MONTREAL – On one side is TransCanada, a Canadian company planning a $5 billion-plus pipeline project dubbed Keystone XL, which starting in 2013 will be able to move 1.3 million barrels of oil per day from the oil sand fields of Alberta to the Gulf of Mexico. One the other side, American citizens and groups of both U.S. and Canadian ecologists concerned about how the 3,000-kilometer pipeline will impact the environment.
Then there are the governments of the United States, which is keen to assure a continued supply of oil, and Canada, which sees Keystone XL as a crucial step toward expanding the country’s crude oil exports.
What was first a battle pitting economic interests against environmental concerns has since become a political hot potato as well. That is hardly surprising given the fact the pipeline – KXL for short – would cross no fewer than six American states.
A series of protests staged this past August in front of the White House resulted in some 1,200 arrests. Among those detained was Hollywood film star Daryl Hannah. Since then the U.S. State Department has hosted public – and often rowdy – meetings in the states through which the pipeline would cross. In late September, Greenpeace organized an anti-KXL demonstration in front of the Canadian Parliament building in Ottawa. The project’s American opponents have called for a major demonstration to take place Nov. 6 in Washington, D.C.
Jury’s still out
The project should, in principle, be approved before the end of the year by the State Department, which is expected to declare it of “national interest.” U.S. Secretary of State Hillary Clinton has come out in support of the pipeline. Environmental groups say her stance will bias the final decision. Clinton disagrees, saying the jury is still out on the project.
President Barack Obama has said the same thing. During an Oct. 26 visit to Denver, Colorado, he stated that “no decision has been made. He added: “I know your deep concern about it, so we will address it.”
Last week, Lisa Jackson, who heads the Environmental Protection Agency (EPA), raised her own concerns about the project, saying the pipeline will increase production both in Canada’s oil sand fields and in American refineries and thus contribute to higher emissions of greenhouse gasses. There’s also a risk that the pipeline – which according to Jackson will “literally cut the country in half” – could spawn leaks.
There’s clearly been a change of tone. Even a few months ago, the project seemed like a done deal. Three years ago, in fact, TransCanada had no trouble getting the green light to construct a similar pipeline.
That pipeline is the reason why in reality, KXL isn’t a new project at all. Instead it’s the continuation of a series of pipelines that have already been partially built. A 2,981-km pipeline stretching from Alberta to Steele City, Nebraska and then Patoka, Illinois has already been in operation since June, 2010. Another 480-km stretch, from Steele City to Cushing, Oklahoma, has been open since February.
The next phase would involve construction of a 700-km section between Cushing and Houston, Texas, with a separate leg that would run over to Port Arthur, also in Texas. The final stage of the KXL project involves building a second pipeline between Hardisty, Alberta and Steele City that would run approximately 1,900 km and be used principally to meet high oil demand in the United States.
For the Obama administration, KXL is a win-win situation: more Canadian oil means more refining in the United States, which means as many as 20,000 more jobs. It also means less energy dependence on the Middle East. The State Department insists, furthermore, that the project is safe and that, even in the case of a leak in the environmentally sensitive region of Sand Hills Nebraska, it would only affect a limited area of local groundwater.

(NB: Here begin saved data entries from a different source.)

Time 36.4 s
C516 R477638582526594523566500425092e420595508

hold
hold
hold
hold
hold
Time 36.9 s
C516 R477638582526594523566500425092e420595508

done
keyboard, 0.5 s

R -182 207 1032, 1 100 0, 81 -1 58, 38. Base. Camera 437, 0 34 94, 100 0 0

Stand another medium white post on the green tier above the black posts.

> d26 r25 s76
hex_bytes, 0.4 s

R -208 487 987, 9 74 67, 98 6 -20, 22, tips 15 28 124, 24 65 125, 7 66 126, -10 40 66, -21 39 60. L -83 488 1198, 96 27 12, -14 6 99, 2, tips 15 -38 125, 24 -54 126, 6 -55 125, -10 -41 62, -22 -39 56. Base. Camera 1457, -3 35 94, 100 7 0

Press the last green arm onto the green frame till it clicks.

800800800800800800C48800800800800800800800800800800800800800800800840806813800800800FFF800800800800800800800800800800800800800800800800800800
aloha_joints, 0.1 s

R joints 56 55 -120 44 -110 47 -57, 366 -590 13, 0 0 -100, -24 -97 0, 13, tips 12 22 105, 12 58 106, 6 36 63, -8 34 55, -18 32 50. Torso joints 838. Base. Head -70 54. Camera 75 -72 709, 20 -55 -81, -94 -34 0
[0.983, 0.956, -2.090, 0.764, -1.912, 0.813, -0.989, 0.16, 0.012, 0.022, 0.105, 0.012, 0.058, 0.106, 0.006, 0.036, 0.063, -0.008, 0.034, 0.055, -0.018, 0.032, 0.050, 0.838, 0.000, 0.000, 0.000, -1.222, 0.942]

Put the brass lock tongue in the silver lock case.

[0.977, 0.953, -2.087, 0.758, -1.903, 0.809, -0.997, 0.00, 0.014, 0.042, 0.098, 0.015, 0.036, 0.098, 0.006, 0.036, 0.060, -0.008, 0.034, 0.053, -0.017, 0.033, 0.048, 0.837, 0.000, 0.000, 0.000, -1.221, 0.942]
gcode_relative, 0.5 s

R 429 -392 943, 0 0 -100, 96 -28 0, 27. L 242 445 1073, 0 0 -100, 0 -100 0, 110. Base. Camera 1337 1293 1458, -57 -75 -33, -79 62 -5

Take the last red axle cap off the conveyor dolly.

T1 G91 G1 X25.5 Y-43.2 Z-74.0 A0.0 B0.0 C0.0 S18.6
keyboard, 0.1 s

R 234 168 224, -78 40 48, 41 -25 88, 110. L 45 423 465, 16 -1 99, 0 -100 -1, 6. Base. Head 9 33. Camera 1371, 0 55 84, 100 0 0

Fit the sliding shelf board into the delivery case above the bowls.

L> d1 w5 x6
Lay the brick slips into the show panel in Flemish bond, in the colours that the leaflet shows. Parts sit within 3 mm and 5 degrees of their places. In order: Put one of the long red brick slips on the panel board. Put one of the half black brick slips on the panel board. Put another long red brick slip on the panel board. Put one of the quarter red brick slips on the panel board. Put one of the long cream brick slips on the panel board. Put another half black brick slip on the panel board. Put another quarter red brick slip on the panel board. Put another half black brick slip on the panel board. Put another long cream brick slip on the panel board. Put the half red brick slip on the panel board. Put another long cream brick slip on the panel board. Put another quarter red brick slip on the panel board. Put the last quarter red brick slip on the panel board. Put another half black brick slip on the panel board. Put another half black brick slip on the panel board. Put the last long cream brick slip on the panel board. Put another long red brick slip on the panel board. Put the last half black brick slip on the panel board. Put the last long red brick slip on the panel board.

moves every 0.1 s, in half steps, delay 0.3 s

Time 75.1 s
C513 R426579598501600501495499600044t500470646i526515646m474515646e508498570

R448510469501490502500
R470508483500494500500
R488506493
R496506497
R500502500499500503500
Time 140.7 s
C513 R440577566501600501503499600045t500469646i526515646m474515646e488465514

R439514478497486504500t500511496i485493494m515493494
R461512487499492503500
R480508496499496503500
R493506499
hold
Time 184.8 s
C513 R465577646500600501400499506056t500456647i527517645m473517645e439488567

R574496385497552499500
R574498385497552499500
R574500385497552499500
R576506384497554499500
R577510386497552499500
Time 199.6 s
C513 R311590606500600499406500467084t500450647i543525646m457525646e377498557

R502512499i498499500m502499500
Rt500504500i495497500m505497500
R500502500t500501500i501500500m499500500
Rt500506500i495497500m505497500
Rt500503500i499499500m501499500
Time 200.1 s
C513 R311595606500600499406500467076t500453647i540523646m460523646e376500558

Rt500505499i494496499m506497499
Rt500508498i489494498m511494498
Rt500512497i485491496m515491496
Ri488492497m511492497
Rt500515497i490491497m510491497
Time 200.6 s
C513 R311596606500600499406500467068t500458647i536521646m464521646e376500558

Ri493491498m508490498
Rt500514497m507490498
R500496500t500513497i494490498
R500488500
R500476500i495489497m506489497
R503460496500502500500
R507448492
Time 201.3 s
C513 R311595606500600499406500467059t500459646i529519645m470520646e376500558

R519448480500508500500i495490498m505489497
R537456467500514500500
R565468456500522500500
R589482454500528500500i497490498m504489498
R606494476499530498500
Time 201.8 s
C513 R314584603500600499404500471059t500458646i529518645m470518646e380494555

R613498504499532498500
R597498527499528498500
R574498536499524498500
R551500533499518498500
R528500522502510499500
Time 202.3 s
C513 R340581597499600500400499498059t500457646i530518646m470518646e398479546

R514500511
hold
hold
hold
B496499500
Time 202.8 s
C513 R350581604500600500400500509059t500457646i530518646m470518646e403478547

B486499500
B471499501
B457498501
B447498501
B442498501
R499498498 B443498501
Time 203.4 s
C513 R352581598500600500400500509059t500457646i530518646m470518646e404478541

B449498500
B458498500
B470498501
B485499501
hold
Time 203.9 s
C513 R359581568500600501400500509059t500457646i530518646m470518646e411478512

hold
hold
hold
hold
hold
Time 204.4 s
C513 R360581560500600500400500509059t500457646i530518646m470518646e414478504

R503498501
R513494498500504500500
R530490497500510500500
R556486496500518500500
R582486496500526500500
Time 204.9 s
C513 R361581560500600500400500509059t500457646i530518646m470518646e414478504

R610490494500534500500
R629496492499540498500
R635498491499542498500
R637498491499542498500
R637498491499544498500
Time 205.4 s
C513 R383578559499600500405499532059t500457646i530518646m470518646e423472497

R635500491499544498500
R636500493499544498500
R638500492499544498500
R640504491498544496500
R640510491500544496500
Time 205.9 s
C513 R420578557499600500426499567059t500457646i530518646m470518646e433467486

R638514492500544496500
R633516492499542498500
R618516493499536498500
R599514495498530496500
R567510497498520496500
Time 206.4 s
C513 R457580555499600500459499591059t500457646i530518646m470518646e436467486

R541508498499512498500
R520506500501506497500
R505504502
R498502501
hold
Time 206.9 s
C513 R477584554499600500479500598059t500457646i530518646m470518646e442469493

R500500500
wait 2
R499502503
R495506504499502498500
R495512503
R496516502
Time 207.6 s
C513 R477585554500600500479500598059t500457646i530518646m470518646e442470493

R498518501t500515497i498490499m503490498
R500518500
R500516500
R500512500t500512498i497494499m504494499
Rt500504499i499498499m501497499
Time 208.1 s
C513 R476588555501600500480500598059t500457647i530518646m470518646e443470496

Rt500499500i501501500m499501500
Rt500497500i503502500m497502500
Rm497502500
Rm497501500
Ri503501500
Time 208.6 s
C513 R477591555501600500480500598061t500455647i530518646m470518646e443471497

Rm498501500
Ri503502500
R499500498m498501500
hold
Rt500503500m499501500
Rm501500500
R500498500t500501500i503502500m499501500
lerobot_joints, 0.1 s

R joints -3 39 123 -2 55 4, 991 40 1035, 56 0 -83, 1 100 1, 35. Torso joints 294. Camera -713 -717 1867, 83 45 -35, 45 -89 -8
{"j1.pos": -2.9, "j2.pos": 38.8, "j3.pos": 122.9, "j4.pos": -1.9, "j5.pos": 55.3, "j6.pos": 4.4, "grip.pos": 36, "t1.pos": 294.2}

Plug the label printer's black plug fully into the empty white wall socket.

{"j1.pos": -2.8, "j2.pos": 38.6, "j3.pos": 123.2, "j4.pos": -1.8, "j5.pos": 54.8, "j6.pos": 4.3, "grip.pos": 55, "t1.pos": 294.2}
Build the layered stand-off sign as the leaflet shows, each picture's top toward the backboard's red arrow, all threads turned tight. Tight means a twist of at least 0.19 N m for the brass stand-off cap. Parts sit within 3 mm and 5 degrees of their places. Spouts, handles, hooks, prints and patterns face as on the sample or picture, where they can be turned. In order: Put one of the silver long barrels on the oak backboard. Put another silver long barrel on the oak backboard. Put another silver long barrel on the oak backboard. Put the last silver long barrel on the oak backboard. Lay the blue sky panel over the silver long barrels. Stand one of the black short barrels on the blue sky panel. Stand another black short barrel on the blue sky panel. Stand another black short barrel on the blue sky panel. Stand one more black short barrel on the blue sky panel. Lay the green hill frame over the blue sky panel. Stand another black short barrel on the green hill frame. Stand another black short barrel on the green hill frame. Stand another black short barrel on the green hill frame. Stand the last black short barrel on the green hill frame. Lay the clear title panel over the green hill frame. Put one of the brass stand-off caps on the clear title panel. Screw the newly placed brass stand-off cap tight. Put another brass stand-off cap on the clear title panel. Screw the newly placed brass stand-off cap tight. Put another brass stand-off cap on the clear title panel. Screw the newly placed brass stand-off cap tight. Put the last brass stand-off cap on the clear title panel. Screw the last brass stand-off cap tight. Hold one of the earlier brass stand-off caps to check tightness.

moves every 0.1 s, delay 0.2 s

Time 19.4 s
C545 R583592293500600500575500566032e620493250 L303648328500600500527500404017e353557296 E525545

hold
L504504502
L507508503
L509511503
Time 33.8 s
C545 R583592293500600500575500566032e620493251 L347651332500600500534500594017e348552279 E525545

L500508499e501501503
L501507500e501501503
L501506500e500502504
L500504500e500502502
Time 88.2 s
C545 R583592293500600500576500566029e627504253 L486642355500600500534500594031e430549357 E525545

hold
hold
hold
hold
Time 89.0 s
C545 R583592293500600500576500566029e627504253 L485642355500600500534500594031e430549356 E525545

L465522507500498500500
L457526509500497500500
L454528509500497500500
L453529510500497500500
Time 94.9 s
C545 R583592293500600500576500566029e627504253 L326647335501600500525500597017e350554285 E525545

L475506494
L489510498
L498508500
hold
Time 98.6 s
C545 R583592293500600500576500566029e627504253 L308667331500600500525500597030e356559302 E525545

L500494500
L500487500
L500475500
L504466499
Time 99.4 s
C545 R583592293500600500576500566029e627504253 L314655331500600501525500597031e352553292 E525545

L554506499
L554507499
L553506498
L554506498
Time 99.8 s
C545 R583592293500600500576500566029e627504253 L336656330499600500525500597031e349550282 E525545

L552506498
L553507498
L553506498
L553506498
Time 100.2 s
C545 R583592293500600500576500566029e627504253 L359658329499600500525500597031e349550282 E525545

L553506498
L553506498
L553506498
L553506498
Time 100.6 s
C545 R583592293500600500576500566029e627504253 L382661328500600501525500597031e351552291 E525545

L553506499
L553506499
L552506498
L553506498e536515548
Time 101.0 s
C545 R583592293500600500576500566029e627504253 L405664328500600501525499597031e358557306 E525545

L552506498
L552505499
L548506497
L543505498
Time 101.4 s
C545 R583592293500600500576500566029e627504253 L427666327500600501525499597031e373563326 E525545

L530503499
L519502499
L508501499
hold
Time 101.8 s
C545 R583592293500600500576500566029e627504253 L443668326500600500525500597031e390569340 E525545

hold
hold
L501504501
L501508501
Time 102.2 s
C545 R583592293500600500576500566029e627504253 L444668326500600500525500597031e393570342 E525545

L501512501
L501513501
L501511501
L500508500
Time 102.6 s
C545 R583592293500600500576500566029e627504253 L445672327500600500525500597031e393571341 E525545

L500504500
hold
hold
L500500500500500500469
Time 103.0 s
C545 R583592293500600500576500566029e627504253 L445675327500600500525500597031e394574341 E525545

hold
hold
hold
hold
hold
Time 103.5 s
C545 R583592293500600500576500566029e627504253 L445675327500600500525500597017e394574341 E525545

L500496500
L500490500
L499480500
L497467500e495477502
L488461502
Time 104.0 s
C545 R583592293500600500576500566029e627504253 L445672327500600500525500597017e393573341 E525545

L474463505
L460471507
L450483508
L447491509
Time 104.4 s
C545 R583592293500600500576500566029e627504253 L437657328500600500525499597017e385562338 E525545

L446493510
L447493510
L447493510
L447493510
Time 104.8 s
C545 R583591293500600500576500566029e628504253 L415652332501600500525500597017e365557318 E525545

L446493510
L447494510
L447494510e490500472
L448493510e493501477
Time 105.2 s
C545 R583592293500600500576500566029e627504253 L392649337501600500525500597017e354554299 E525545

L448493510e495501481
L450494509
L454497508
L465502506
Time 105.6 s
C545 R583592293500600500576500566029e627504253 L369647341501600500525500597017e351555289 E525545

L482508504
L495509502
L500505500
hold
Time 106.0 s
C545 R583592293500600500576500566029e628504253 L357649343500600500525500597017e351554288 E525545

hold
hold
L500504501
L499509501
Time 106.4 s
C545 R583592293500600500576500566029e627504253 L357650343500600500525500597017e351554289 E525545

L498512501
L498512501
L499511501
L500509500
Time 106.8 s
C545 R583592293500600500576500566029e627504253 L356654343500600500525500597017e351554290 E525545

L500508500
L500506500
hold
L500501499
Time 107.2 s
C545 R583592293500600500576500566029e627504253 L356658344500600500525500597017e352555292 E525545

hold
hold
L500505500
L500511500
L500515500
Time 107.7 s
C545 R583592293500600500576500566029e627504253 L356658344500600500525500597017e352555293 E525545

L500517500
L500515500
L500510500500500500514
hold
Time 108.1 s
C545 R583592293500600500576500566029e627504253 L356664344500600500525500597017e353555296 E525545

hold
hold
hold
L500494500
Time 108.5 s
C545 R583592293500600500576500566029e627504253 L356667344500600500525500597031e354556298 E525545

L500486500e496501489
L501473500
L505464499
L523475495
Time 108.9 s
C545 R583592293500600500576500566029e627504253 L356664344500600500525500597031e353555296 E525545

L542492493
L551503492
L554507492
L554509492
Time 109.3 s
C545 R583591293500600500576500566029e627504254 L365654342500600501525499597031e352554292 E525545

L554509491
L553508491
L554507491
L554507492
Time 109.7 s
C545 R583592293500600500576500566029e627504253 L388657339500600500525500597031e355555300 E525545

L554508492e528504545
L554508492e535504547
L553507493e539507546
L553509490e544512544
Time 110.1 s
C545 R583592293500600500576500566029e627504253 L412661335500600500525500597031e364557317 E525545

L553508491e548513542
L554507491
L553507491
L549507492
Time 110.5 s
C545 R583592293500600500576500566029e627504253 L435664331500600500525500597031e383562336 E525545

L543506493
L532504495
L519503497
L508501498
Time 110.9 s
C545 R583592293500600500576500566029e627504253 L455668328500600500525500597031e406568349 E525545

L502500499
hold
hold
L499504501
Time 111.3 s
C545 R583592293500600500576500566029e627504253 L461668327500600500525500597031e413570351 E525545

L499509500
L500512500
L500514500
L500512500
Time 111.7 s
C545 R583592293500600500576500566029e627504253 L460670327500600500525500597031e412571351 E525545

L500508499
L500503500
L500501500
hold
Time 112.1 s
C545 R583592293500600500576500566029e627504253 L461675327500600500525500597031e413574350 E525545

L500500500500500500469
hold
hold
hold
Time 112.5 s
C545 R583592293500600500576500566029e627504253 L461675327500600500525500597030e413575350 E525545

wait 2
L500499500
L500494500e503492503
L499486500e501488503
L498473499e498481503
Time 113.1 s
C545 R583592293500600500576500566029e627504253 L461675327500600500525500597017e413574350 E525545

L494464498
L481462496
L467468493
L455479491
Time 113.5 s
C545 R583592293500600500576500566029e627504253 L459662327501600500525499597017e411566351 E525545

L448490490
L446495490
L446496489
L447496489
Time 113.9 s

Sand Hills, a picturesque region of mixed-grass prairie and sand dunes, is one of the major sticking points for opponents of KXL. Joining the opposition is Nebraska state Senator Ken Haar, who didn’t mince words when he said: “We are in a fight for our water. TransCanada is in a fight for money.”
Even before the pipeline controversy, Canada’s oil sands industry already had a somewhat tarnished image. The process by which the industry extracts its “dirty oil” – as environmentalists on both sides of the border call oil derived from Bituminous sands – leaves a heavy carbon footprint. The pipeline, they warn, will mean increased production in Alberta, which will mean even more CO2 emissions.
A ‘no-brainer”?
But from the Canadian government’s perspective, it will also mean huge revenues and new jobs – as many as 140,000 of them, on both sides of the border. In late September, Canadian Prime Minster Stephen Harper told a reporter in New York City that approving the pipeline should be a “no-brainer” as far as U.S. authorities are concerned.
On the other side of the debate are no fewer than eight Nobel Peace Prize winners, including South African Archbishop Desmond Tutu, who support KXL’s environmental opponents. In August, Tutu and his colleagues penned a letter to President Obama asking him to block the pipeline. A month later they wrote Prime Minister Harper citing climate change as a reason he should ban oil sands production altogether.
“It would be wrong for humanity to choose a path that drives hundreds of thousands of species to extinction,” the letter stated. “It would be wrong for a rich minority of the world’s inhabitants to create a problem like climate change, and then refuse to do its fair share to fix it.”